Talking treatments and recovery
Those who had had talking treatments often talked about the specific role it had played in their recovery. People credited talking therapies with a range of helpful results like helping them to better manage their feelings of anxiety and stress, coming to terms with difficult childhoods, finding ways to forgive those who had hurt them, and feeling better or “healed”. Tristan’s wife had counselling which helped with her recovery in particular ways. Counselling and learning about ‘mindfulness’ helped her become better equipped to stop her depressive and anxious thinking from reoccurring. She was able to see problems coming and avoid them. She didn’t have a substantial episode of mental illness after the talking therapy. Tristan and his wife are now very positive about the future. Helen had many years of counselling through a charity.

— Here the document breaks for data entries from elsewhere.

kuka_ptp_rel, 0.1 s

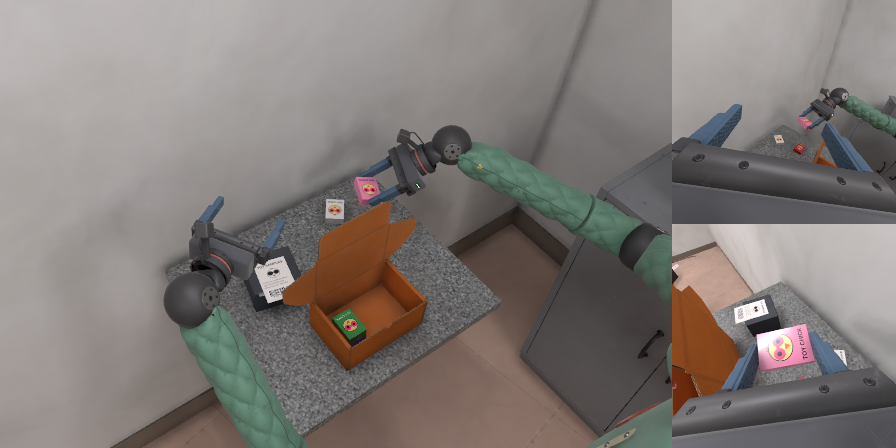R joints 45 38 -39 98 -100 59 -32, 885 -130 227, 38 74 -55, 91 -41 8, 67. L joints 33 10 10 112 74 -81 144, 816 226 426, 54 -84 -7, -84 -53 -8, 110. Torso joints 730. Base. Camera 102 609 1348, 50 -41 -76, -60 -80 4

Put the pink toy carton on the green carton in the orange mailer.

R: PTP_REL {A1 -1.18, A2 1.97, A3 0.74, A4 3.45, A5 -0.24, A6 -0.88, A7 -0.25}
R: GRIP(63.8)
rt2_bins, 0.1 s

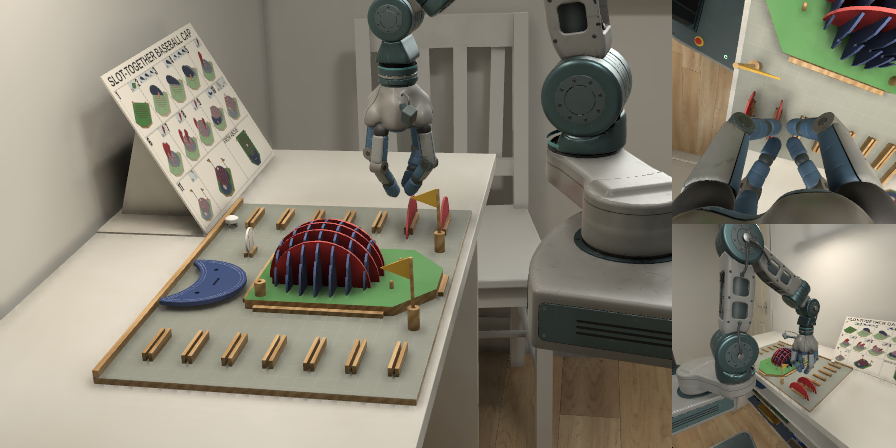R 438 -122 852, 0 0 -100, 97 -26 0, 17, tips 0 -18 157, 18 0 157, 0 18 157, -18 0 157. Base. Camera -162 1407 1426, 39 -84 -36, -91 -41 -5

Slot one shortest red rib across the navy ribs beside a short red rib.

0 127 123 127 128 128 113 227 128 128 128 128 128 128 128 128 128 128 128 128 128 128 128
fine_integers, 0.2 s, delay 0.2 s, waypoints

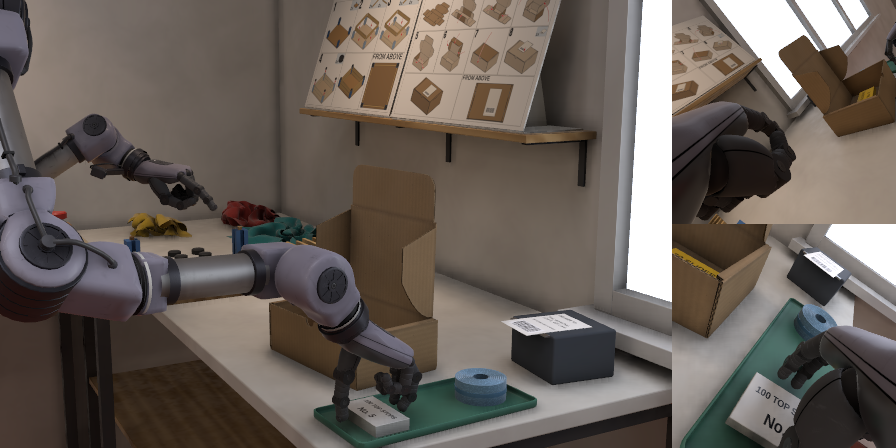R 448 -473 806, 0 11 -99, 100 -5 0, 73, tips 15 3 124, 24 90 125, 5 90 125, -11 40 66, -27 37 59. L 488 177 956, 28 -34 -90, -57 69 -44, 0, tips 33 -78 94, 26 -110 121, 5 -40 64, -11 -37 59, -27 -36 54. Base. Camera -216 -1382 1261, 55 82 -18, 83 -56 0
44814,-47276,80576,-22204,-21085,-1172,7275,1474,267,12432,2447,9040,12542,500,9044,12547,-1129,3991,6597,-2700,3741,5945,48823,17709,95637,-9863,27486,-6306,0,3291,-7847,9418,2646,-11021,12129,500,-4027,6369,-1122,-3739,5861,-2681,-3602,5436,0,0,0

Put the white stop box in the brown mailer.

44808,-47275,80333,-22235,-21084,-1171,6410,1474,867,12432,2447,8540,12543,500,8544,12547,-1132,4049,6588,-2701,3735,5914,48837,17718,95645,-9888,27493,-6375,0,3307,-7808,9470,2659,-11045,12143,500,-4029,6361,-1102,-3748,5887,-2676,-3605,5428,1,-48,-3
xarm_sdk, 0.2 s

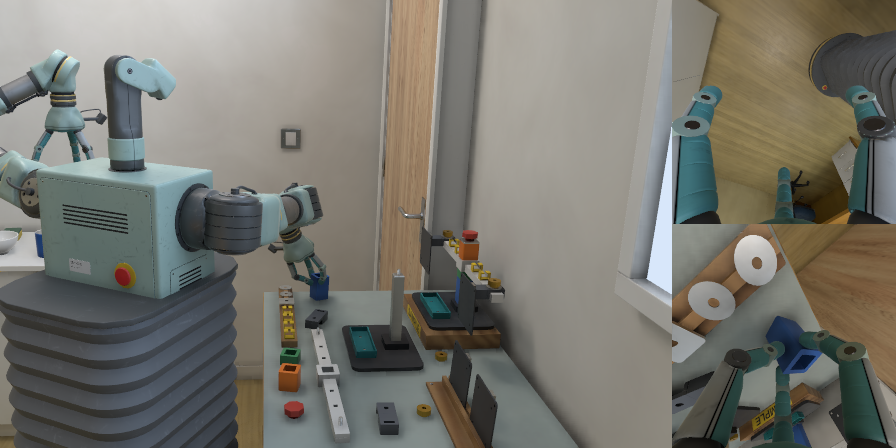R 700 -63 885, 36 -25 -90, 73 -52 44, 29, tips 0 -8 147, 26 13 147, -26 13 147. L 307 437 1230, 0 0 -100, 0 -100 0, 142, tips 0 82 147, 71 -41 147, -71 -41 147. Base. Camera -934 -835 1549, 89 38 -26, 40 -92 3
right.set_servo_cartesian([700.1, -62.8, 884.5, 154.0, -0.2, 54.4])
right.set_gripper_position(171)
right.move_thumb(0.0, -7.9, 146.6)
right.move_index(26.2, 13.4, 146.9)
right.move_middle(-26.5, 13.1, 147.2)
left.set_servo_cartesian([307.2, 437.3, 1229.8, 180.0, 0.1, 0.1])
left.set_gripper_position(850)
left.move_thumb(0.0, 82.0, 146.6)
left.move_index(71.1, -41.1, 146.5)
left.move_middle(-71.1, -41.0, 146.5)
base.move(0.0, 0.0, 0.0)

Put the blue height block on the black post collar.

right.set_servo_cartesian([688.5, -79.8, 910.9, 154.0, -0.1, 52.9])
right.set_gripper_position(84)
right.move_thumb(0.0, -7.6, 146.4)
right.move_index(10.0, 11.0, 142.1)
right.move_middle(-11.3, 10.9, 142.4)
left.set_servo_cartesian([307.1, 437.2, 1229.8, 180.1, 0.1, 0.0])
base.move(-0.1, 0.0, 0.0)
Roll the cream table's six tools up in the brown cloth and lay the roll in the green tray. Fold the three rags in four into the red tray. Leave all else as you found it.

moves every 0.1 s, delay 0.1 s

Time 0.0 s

She often had trainee councillors and felt able to “let out” the traumatic experiences she had gone through “in the safety of that room”. Her life had been a “living hell” but the counselling helped her to “get rid of all this horrible stuff” and get her sanity back.

At first Enid thought that Dialectical Behavioural Therapy (DBT) was “nonsense” but then found it made a lot of sense. She finds she’s able to live in the moment more and enjoy whatever she is doing and not worry.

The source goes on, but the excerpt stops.